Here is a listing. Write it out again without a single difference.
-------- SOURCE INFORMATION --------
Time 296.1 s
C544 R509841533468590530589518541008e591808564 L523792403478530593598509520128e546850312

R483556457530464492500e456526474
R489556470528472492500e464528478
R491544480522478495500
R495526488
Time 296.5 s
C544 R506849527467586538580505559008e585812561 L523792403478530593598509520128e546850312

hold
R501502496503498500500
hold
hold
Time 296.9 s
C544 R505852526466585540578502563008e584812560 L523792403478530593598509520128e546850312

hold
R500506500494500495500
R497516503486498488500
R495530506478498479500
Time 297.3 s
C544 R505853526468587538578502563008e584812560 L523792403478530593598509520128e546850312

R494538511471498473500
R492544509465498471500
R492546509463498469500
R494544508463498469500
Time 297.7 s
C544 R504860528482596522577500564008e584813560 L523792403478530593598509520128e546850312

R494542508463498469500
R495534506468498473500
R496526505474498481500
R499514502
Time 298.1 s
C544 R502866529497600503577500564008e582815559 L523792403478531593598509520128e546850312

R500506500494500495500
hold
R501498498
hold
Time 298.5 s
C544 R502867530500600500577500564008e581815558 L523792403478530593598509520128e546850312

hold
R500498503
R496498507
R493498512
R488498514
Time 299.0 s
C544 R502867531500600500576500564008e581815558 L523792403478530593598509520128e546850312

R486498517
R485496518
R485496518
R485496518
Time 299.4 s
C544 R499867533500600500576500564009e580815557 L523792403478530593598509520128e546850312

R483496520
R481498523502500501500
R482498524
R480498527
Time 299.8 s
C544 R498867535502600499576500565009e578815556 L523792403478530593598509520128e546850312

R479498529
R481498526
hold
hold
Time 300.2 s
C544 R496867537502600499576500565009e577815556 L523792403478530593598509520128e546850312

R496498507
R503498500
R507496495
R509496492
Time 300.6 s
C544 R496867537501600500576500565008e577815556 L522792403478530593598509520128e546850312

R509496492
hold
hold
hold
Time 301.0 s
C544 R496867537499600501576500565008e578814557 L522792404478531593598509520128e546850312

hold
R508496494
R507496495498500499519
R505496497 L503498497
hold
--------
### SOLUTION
Time 296.1 s
C544 R509841533468590530589518541008e591808564 L523792403478530593598509520128e546850312

R483556457530464492500e456526474
R489556470528472492500e464528478
R491544480522478495500
R495526488
Time 296.5 s
C544 R506849527467586538580505559008e585812561 L523792403478530593598509520128e546850312

hold
R501502496503498500500
hold
hold
Time 296.9 s
C544 R505852526466585540578502563008e584812560 L523792403478530593598509520128e546850312

hold
R500506500494500495500
R497516503486498488500
R495530506478498479500
Time 297.3 s
C544 R505853526468587538578502563008e584812560 L523792403478530593598509520128e546850312

R494538511471498473500
R492544509465498471500
R492546509463498469500
R494544508463498469500
Time 297.7 s
C544 R504860528482596522577500564008e584813560 L523792403478530593598509520128e546850312

R494542508463498469500
R495534506468498473500
R496526505474498481500
R499514502
Time 298.1 s
C544 R502866529497600503577500564008e582815559 L523792403478531593598509520128e546850312

R500506500494500495500
hold
R501498498
hold
Time 298.5 s
C544 R502867530500600500577500564008e581815558 L523792403478530593598509520128e546850312

hold
R500498503
R496498507
R493498512
R488498514
Time 299.0 s
C544 R502867531500600500576500564008e581815558 L523792403478530593598509520128e546850312

R486498517
R485496518
R485496518
R485496518
Time 299.4 s
C544 R499867533500600500576500564009e580815557 L523792403478530593598509520128e546850312

R483496520
R481498523502500501500
R482498524
R480498527
Time 299.8 s
C544 R498867535502600499576500565009e578815556 L523792403478530593598509520128e546850312

R479498529
R481498526
hold
hold
Time 300.2 s
C544 R496867537502600499576500565009e577815556 L523792403478530593598509520128e546850312

R496498507
R503498500
R507496495
R509496492
Time 300.6 s
C544 R496867537501600500576500565008e577815556 L522792403478530593598509520128e546850312

R509496492
hold
hold
hold
Time 301.0 s
C544 R496867537499600501576500565008e578814557 L522792404478531593598509520128e546850312

hold
R508496494
R507496495498500499519
R505496497 L503498497
hold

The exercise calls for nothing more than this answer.